Book Review #6: The Information by James Gleick

 Note: This was originally written as a class project. Normally I take these down because yuck, who wants their homework online. But I thought this wasn't terrible so I'm saving it for posterity here.

James Gleick’s The Information is a broad scale “history of everything” book, similar to J. M. Hecht’s Doubt: a history or Y. N. Harari’s Sapiens: a brief history of humankind. Gleick traces the history of our understanding of information, from pre-history to modern times. In my first drafts of this review, I found myself wanting to share too much about everything I learned. Hopefully I’ve whittled it down enough to give you a taste of what he explores, to whet your appetite to read the book yourself. Although I enjoyed the book, I have some critiques, as well as some thoughts about our relationship with information in general.

Alphabet Soup (pre-history to the 1800s)

The Information is subtitled “a history, a theory, a flood”, and the book is structured in roughly these three parts. He begins with the development of the alphabet, differences between orality and written language, and the conceptual framework that arises from the act of transmitting spoken words to written. This early sea change in thought means “information has been detached from any person, detached from the speaker’s experience. Now it lives in the words, little life support modules” (p.39). Eventually people began to standardize these ‘life support modules,’ and thus the dictionary was born – although, he notes, “the word dictionary was not in it” (p. 57).

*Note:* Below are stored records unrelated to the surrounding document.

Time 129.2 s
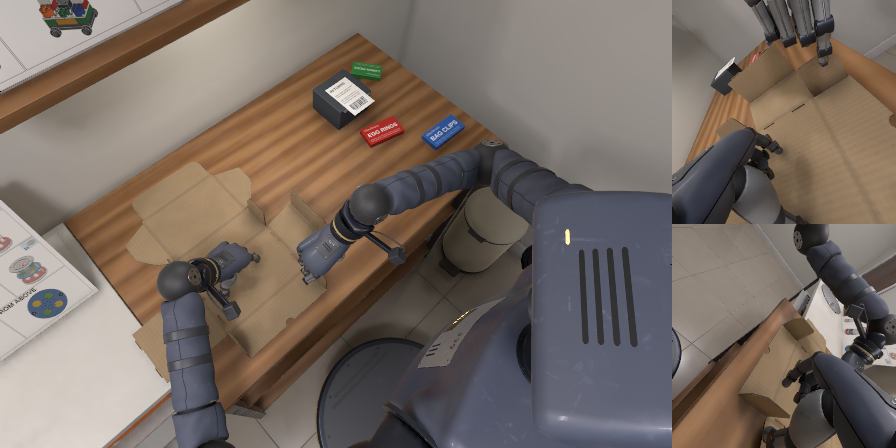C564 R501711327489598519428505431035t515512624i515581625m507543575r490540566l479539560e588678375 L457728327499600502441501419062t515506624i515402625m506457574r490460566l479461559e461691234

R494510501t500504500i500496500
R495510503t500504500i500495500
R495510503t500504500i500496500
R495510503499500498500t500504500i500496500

Enter Babbage (1800s – early 1900s)

Charles Babbage’s calculating machine is the first major turning point in the book. Inventions appear at a rapid pace, and what historically was only categorized (via dictionaries, etc) is beginning to be theorized about. Information became more tangible, with specific effects on the world.

Part of Babbage’s Difference Engine, a forerunner to the computer. Public domain.

“As [Babbage] looked to the future, he saw a special role for one truth above all: ‘the maxim, that knowledge is power.’ He understood that literally. Knowledge ‘is itself the generator of physical force,’ he declared. Science gave the world steam, and soon, he suspected, would turn to the less tangible power of electricity: ‘Already it has nearly chained the ethereal fluid.’” (p. 124).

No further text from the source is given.